It is not only a threat to free speech, it is a threat to democracy.
It's a threat to democracy because democracy relies on the free flow of information.
And what Big Tech is doing across all these different platforms, and sometimes in a coordinated way, is not only trying to shut down speech, political speech, on its own platforms, But it gangs up and tries to shut down other platforms like Parler, which are offering free speech.
So they don't want free speech on their platforms, and they will go after other platforms that want to allow it.
Not only this, but big tech is taking its tyranny global.
It's trying to interfere in foreign elections.
It's trying to shut down speakers in foreign countries who are speaking up.
It is trying to ban entire countries in some cases from having free flows of information.
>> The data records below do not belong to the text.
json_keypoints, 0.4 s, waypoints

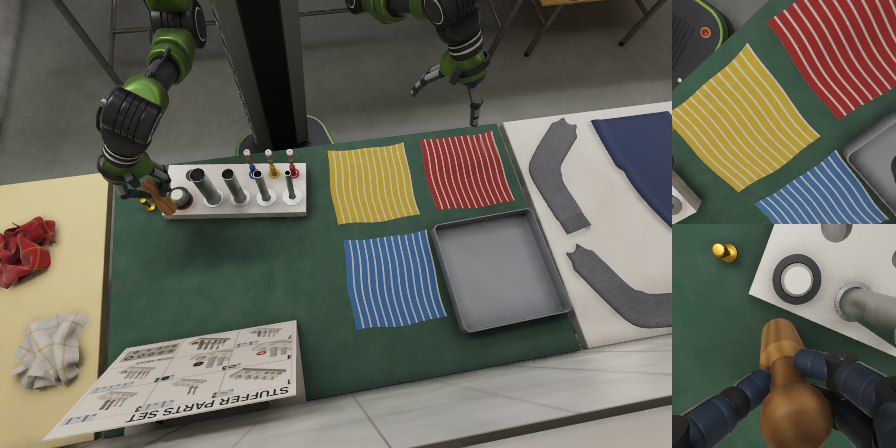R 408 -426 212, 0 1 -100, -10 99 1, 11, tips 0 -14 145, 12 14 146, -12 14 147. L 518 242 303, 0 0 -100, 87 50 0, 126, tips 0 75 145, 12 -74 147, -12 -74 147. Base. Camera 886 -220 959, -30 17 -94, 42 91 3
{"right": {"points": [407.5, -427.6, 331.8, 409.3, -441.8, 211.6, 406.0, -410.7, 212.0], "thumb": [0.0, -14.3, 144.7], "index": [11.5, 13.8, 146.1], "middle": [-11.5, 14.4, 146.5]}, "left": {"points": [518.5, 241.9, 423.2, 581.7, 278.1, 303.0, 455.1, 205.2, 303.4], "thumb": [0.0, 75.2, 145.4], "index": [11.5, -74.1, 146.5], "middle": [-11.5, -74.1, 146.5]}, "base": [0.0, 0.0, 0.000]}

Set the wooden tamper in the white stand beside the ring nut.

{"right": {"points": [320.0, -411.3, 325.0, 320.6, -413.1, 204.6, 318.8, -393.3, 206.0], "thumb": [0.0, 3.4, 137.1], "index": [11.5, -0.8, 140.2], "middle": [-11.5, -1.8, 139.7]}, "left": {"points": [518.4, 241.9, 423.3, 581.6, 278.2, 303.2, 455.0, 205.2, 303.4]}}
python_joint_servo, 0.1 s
Recently, Facebook essentially banned Australia.
Yes, the whole country.
Because Facebook couldn't get a favorable settlement or agreement with the Australian government in terms of the fees it paid Australian publishers for using their material.
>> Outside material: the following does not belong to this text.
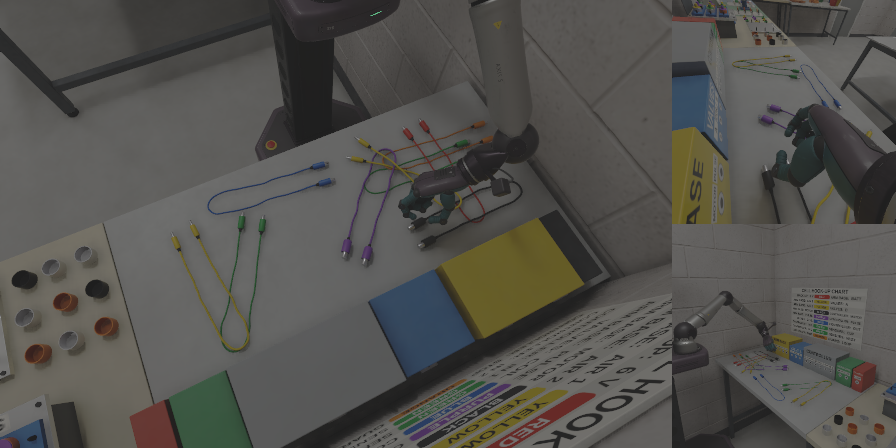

Facebook decided we're going to shut down all these publishers, all these politicians, all this communication in Australia, and this has produced a global uproar.
You've got people now from all these different countries, from England to Canada, bitterly complaining.
Here is the Minister of Canadian Heritage, Stephen Goulibald.
Canada is at the forefront of this battle.
He goes, is Facebook going to cut ties next with Germany, with France, with us?
So, there is these people, their arrogance, you may almost say, knows no bounds.
And here in America, they're doing all kinds of nefarious stuff.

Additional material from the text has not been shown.